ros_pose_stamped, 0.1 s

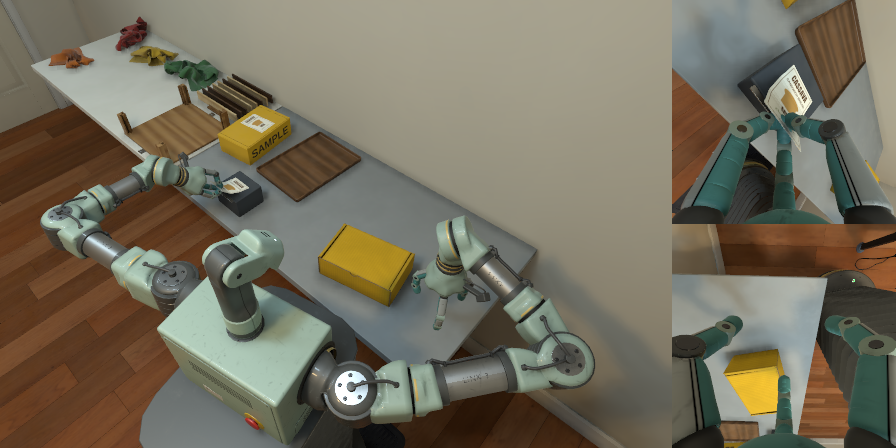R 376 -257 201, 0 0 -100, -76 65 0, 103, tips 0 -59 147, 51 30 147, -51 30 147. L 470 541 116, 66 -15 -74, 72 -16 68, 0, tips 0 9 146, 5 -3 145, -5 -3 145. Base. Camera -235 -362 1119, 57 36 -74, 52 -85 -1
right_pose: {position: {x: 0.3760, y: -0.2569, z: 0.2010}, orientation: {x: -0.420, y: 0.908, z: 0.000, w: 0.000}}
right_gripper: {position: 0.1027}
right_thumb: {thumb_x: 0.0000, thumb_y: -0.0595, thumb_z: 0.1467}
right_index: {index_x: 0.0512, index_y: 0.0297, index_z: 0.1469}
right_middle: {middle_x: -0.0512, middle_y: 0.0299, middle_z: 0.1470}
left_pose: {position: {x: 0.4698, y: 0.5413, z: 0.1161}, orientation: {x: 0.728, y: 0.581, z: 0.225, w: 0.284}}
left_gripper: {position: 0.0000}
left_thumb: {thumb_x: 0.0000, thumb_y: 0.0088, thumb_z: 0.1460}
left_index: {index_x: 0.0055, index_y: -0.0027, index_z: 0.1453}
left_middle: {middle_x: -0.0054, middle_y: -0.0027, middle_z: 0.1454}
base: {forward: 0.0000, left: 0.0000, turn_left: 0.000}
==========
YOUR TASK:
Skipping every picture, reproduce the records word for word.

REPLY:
ros_pose_stamped, 0.1 s

R 376 -257 201, 0 0 -100, -76 65 0, 103, tips 0 -59 147, 51 30 147, -51 30 147. L 470 541 116, 66 -15 -74, 72 -16 68, 0, tips 0 9 146, 5 -3 145, -5 -3 145. Base. Camera -235 -362 1119, 57 36 -74, 52 -85 -1
right_pose: {position: {x: 0.3760, y: -0.2569, z: 0.2010}, orientation: {x: -0.420, y: 0.908, z: 0.000, w: 0.000}}
right_gripper: {position: 0.1027}
right_thumb: {thumb_x: 0.0000, thumb_y: -0.0595, thumb_z: 0.1467}
right_index: {index_x: 0.0512, index_y: 0.0297, index_z: 0.1469}
right_middle: {middle_x: -0.0512, middle_y: 0.0299, middle_z: 0.1470}
left_pose: {position: {x: 0.4698, y: 0.5413, z: 0.1161}, orientation: {x: 0.728, y: 0.581, z: 0.225, w: 0.284}}
left_gripper: {position: 0.0000}
left_thumb: {thumb_x: 0.0000, thumb_y: 0.0088, thumb_z: 0.1460}
left_index: {index_x: 0.0055, index_y: -0.0027, index_z: 0.1453}
left_middle: {middle_x: -0.0054, middle_y: -0.0027, middle_z: 0.1454}
base: {forward: 0.0000, left: 0.0000, turn_left: 0.000}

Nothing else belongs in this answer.